A combination of things have happened lately to make me feel compelled to write about this topic. The main one is that I’m starting my acupuncture internship at a fertility focused clinic. Other more personal recent events around me also sparked this conversation for me. Forewarning that this content may be triggering for you if you have experienced this, or someone close to you.
I definitely think that even the term ‘miscarriage’ implies that the fetus was ‘miss carried’ by the holder. I cannot touch on this topic without addressing that most girls and women feel that when this happens to them it was their fault. That they did something incorrect, that their body is faulty, their less of a woman with damaged infertile soil.
When I was six years old and my brother was four, my Mom got pregnant again. I begged her every night for a year when she tucked me in to bed to talk to my Dad about having another baby. Then one day by some miracle, she was expecting a baby. This news made me feel like it was my child too, that I had manifested a being into the world with my wishes. I think this was the first time I ever felt like, ‘okay yeah maybe god is real’.
And then one day I walked into my room, and it was the first time I saw my own Mother crying. And by crying I do not mean tears, I been bawling her soul out. She was trying to put my laundry away and couldn’t.
I asked her what was wrong and she couldn’t even speak, she lead me to her bed where my Dad, brother, and I all sat down. She told me the baby was no longer inside of her.

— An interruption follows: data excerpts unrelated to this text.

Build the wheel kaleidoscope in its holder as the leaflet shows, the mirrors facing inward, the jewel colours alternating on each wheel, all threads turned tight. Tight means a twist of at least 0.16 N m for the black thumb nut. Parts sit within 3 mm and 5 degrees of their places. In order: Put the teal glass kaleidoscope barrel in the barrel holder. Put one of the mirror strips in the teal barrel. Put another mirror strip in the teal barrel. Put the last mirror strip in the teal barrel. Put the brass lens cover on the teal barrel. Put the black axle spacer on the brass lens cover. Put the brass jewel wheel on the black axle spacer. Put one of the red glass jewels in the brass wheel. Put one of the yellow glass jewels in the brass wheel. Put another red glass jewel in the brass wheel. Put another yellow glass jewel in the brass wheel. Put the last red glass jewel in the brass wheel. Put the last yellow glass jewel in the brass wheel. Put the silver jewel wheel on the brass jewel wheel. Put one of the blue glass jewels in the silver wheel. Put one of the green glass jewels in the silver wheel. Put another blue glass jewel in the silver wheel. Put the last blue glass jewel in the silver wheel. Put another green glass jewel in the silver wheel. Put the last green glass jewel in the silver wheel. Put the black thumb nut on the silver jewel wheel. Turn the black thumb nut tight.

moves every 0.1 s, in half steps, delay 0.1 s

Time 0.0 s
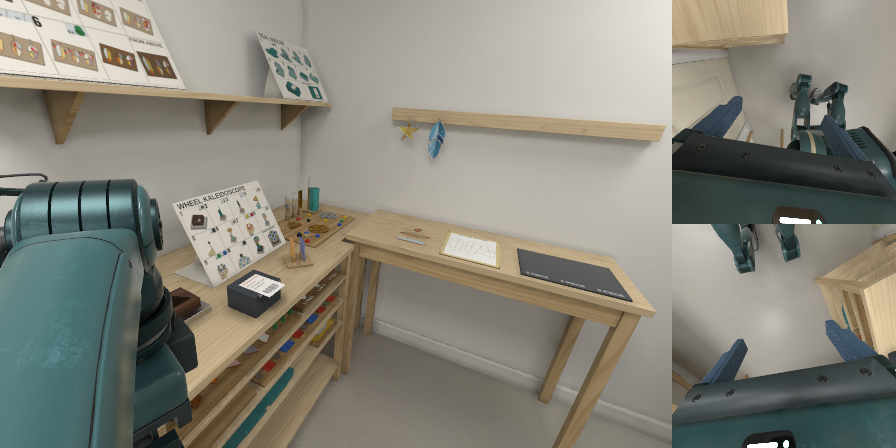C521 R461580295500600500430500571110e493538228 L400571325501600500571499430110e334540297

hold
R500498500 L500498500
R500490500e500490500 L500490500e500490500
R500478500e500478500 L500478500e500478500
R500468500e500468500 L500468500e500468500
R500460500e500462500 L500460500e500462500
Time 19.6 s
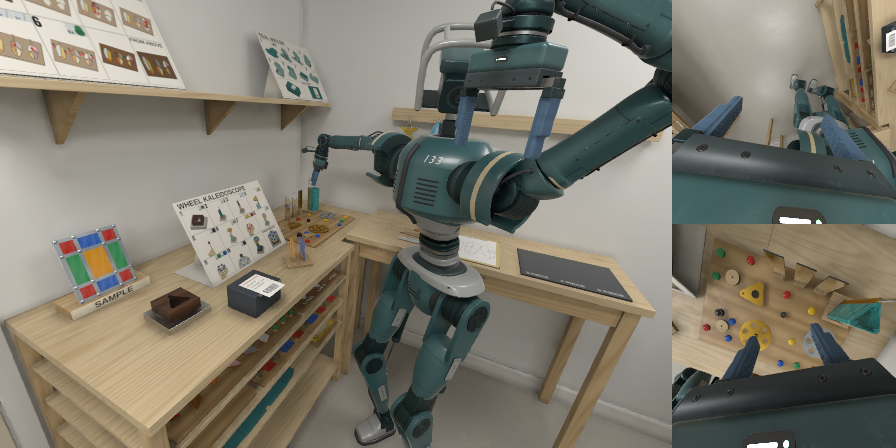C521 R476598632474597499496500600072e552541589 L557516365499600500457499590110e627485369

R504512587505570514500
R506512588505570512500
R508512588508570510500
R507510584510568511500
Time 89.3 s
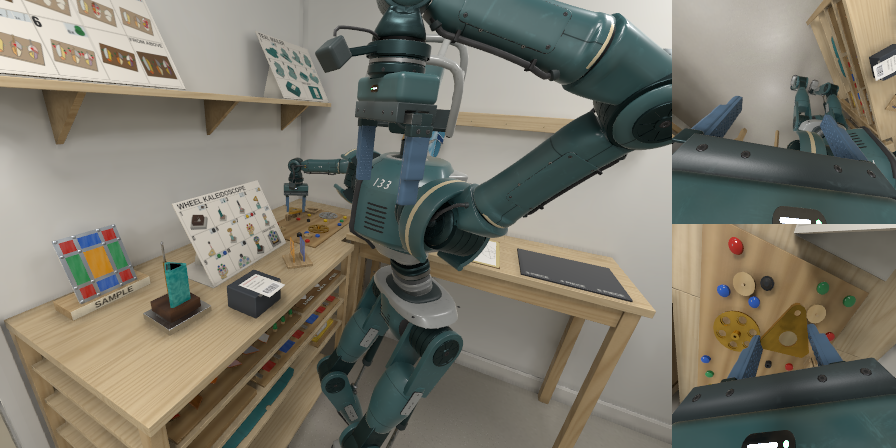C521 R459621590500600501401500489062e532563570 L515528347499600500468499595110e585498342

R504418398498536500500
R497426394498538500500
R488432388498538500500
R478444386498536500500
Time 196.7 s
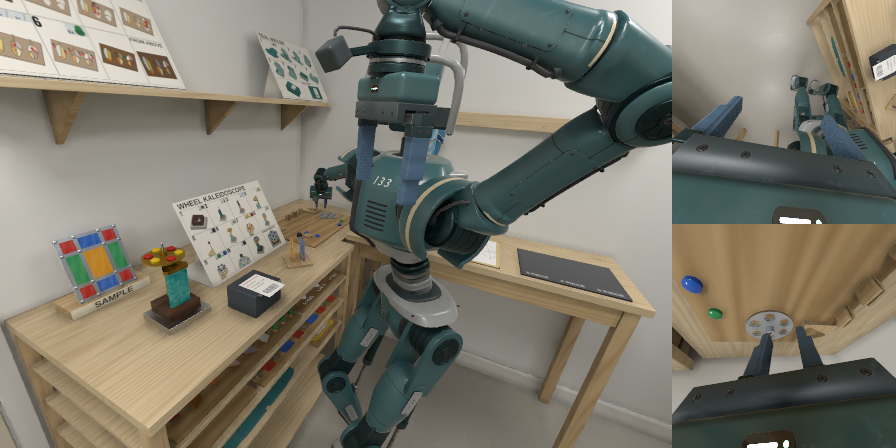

This was so confusing. Suddenly it went from picking names because she was in her second trimester, SIX months pregnant- everyone knew. To radiophone silence, after that day we never spoke about it again altogether. My parents divorced four years later, and these two experiences were my first life lessons at 6 and 10 about loss and grief. Even then I knew it was so bizarre, where did the baby even go? The soul? I felt so strongly it was a little girl, my first sister I even named her Emma (most likely because even at six I was watching Friends and Rachel had named her baby Emma).
At 28 I’m writing this with tears in my eyes because a month or so ago my friend had a miscarriage. I’ve had this happen around me many times but it always feels the same. Especially the time a friend of mine had a still birth. That woke my childhood trauma right up. A book that I highly recommend for anyone with this trauma is ‘Spirit Babies’ by Walter Makichen. It really helped me to spiritually understand the options that are possible.
The only thing that helps is talking about it. Being able to say I am scared, nervous, this happened to be before etc. To allow the conversation about the fact that life and death run hand in hand. We never know what is going to happen, our breath is precious and fragile.
Thinking about starting my internship next week my intention is to learn how to hold space for whatever comes up. Whether that’s someone trying to get pregnant, is pregnant, or recently miscarried. I want to learn how to be able to create space between myself and the experience emotionally so that I don’t cry every time a patient experiences loss. I am curious about doing this kind of work but I also know it’s going to be a combination of opposites whether thats excitement, nervousness, fear, or grief.
I do really believe now from healing this for myself that sometimes something shifts, the environment isn’t right, the divine plan changes. It can be really hard to just trust and to try to just focus on creating the best environment internally and externally too bring life into the world. A huge burden of stress can be lifted if women feel that they can more easily speak about the fact that miscarriages are very common, happen daily around the world, and that it is never one persons fault if they do.